Not to be overlooked, of course, is the comic opera side of the evening when traditionally the president, with script in hand honed by the best joke writers in America, lampoons the press and anything else that’s causing him heartburn. By contrast, the comic of the night, usually following the presidential warm-up, is the evening’s risk-taker with a tough act to follow. Last year’s performance by comedian Larry Wilmore, for example, was a pathetic attempt to out-black the nation’s top black, President Barack Obama. Wilmore bombed miserably. And the year before, Obama did a searing takedown of Trump as the butt of the jokes sat stone-faced while the audience roared.

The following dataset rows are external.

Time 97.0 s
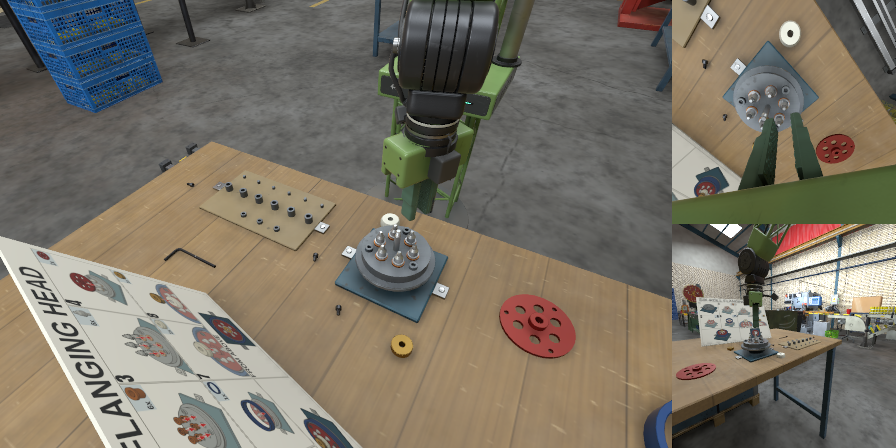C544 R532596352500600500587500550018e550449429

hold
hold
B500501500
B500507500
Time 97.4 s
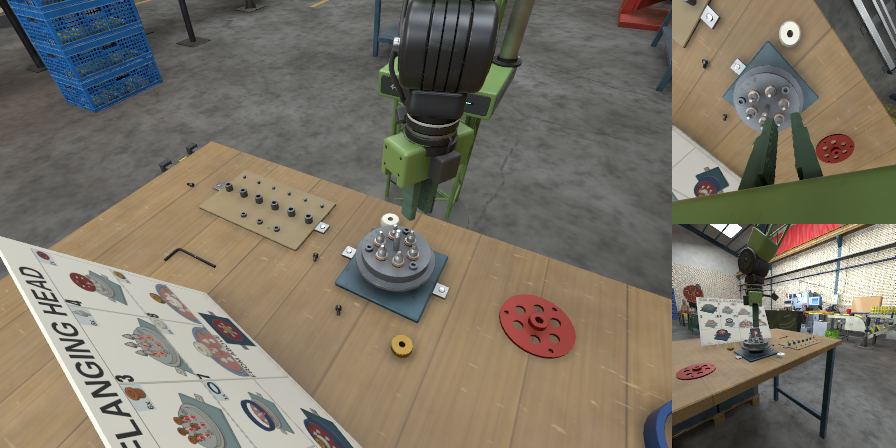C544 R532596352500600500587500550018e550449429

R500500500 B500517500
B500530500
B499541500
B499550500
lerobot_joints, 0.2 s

The comedian for the night has not yet been announced. But if Melissa McCarthy’s Saturday Night Live satiric riff on the combative Sean Spicer, the White House press secretary, is a hint of what’s in store for the fumble-fingered Trump Administration, some heads may be rattled by night’s end. It’s been reported that Trump personally dressed down Spicer after the SNL parody because Spicer is not measuring up to the “central casting” look and demeanor that the president demands of the people around him. In fact, the WHCA might redeem itself by recruiting McCarthy to reprise the skit for the evening’s performance.

This is a time when the press ought to take itself seriously if it wants to be taken seriously. The WHCA dinner, though arguably a single night out on the town, does not play well in the nation’s wheat fields and rust belt towns where Trump is right no matter how wrong he is. And the press is wrong no matter how right the reportage is. It’s easy to build a case that the Trump Administration presents a challenge like very few, if any, before it. It is attempting to create a parallel universe that exists only in the mind of its leader but that the rest of us had better accept or be spanked because Trump said so.

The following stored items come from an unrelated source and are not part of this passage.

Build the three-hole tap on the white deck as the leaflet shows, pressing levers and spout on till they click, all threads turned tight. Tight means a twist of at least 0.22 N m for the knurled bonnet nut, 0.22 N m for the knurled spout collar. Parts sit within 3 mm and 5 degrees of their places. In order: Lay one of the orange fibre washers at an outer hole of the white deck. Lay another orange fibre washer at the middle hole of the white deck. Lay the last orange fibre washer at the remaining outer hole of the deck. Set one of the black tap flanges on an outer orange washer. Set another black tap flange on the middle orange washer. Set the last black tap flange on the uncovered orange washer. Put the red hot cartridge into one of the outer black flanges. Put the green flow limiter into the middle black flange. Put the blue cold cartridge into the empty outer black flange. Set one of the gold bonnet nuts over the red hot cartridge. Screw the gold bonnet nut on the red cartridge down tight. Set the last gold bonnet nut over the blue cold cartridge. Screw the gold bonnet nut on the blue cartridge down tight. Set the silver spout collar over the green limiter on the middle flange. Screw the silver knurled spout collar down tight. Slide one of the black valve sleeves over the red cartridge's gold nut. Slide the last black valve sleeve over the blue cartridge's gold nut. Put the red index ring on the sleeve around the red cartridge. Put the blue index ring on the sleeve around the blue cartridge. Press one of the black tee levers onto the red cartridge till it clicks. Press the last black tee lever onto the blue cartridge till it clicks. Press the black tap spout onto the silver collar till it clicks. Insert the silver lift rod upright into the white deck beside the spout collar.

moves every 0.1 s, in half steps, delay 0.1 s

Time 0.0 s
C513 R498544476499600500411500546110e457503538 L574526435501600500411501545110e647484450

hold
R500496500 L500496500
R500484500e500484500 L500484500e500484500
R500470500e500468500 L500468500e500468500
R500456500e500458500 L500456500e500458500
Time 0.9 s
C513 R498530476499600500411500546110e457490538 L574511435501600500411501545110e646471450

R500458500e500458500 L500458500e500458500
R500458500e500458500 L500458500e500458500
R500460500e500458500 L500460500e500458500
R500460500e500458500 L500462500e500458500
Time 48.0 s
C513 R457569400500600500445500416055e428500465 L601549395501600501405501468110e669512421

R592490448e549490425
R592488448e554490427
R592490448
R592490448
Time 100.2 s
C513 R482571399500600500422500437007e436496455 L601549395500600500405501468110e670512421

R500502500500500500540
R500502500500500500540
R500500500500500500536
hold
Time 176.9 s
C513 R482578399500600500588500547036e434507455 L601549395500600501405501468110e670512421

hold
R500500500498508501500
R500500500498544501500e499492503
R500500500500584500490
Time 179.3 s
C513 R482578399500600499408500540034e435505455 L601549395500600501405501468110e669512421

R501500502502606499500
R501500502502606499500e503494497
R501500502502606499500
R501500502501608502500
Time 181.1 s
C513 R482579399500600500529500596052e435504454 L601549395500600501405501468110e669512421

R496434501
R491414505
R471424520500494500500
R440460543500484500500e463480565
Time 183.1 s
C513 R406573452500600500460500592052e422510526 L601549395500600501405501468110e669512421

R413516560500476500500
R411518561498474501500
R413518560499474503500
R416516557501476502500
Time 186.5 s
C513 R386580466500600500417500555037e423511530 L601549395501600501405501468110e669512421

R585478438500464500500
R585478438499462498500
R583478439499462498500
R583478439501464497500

The true function of a free press is not to wine and dine in the capital’s pleasure domes—including those coveted White House state dinners—but to do the pick-and-shovel work of digging deeper and harder. It would behoove the WHCA to scale back on the frivolity and the partying and to present the serious side of journalism, which is to make certain that the public gets the truth about its elected officials and not a whimsical version conjured up behind a sorcerer’s magic curtain. Don’t give Trump any more reasons to assault the press and the First Amendment. Trump likes to label what he doesn’t like as “fake” news. It’s the function of the press to keep showing the public what real news is.